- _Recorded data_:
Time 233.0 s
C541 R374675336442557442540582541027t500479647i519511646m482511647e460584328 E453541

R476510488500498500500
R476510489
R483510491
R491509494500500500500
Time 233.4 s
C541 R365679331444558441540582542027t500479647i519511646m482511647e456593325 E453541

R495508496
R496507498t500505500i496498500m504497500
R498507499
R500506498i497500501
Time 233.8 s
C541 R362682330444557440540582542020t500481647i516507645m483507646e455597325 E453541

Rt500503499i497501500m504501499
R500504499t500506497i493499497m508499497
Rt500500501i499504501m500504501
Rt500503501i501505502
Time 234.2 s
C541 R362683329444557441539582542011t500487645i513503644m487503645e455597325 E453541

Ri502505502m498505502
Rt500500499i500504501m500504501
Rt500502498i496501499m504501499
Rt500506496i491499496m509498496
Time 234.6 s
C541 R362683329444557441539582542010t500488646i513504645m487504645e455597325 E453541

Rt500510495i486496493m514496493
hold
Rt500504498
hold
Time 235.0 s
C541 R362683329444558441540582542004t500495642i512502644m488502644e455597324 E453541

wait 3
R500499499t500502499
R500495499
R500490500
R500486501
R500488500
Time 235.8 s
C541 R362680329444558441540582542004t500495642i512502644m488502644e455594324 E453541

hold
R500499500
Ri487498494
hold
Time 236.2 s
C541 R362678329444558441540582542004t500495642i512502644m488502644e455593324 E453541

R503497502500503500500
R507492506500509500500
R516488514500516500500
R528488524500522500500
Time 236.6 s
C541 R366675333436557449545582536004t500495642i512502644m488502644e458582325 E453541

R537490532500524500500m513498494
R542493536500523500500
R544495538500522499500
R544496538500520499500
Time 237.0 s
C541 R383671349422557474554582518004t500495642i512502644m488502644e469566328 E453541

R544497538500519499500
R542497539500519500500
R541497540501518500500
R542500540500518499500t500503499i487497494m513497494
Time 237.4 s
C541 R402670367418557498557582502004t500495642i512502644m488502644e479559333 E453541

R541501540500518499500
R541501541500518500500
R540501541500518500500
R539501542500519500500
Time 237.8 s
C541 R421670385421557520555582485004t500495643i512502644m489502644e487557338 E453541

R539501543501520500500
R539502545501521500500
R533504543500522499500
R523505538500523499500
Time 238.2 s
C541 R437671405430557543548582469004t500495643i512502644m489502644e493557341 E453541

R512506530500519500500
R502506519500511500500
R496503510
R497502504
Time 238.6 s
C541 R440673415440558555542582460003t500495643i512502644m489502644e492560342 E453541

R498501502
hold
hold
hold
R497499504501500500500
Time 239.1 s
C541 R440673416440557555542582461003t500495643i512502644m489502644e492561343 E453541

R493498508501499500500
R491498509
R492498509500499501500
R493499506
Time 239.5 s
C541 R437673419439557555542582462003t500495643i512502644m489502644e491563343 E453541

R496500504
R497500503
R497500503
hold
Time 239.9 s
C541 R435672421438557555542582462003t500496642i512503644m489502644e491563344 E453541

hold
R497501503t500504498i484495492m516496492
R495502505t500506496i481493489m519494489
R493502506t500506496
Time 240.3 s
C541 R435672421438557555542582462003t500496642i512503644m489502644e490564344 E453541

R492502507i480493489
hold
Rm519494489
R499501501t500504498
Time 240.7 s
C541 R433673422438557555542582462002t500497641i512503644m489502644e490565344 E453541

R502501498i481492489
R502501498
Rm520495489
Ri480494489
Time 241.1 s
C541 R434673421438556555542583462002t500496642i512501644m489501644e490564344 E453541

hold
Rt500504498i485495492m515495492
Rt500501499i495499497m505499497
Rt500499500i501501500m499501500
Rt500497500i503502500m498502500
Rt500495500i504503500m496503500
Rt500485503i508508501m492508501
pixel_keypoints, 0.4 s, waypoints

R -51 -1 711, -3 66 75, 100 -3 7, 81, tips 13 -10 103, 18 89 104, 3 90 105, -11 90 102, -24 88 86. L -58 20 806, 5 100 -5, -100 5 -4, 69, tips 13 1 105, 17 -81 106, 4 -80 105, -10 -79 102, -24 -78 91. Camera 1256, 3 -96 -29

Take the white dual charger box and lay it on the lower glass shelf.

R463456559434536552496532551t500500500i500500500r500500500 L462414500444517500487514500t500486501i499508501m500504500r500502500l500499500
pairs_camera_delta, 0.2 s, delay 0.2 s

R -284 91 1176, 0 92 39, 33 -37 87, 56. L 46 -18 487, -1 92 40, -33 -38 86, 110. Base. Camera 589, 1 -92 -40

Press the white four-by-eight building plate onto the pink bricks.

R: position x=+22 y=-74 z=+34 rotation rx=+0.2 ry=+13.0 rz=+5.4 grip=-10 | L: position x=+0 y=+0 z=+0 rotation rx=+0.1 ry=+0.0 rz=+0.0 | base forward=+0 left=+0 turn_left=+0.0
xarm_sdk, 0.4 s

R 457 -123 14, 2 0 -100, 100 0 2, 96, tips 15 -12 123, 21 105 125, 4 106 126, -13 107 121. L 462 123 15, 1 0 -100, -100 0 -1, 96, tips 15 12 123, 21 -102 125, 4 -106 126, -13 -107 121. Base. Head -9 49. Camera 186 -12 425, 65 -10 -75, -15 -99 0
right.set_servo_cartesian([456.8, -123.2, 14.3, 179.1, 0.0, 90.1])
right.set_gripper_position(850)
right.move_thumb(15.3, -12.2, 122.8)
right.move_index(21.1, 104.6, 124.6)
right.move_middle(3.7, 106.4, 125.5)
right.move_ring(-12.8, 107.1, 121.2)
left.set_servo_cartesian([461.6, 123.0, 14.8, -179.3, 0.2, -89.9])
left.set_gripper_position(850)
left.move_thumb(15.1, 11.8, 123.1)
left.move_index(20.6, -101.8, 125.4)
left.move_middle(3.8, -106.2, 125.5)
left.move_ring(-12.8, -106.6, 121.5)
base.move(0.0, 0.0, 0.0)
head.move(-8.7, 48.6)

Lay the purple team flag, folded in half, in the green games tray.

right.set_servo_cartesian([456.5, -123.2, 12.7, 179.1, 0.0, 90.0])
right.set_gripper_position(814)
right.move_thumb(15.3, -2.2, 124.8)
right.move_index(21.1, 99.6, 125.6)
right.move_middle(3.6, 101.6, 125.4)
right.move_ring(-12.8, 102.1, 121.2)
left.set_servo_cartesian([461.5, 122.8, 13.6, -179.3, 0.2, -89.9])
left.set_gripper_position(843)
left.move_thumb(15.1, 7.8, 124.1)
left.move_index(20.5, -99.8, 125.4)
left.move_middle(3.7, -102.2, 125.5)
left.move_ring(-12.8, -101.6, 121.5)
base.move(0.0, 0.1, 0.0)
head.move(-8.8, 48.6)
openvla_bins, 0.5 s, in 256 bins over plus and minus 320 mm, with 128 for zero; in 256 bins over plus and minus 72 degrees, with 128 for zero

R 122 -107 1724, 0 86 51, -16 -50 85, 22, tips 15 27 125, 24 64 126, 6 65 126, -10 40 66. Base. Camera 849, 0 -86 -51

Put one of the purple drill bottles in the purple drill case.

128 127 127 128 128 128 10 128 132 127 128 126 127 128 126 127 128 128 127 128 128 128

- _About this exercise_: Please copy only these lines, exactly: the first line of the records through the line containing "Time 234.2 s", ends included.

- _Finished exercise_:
Time 233.0 s
C541 R374675336442557442540582541027t500479647i519511646m482511647e460584328 E453541

R476510488500498500500
R476510489
R483510491
R491509494500500500500
Time 233.4 s
C541 R365679331444558441540582542027t500479647i519511646m482511647e456593325 E453541

R495508496
R496507498t500505500i496498500m504497500
R498507499
R500506498i497500501
Time 233.8 s
C541 R362682330444557440540582542020t500481647i516507645m483507646e455597325 E453541

Rt500503499i497501500m504501499
R500504499t500506497i493499497m508499497
Rt500500501i499504501m500504501
Rt500503501i501505502
Time 234.2 s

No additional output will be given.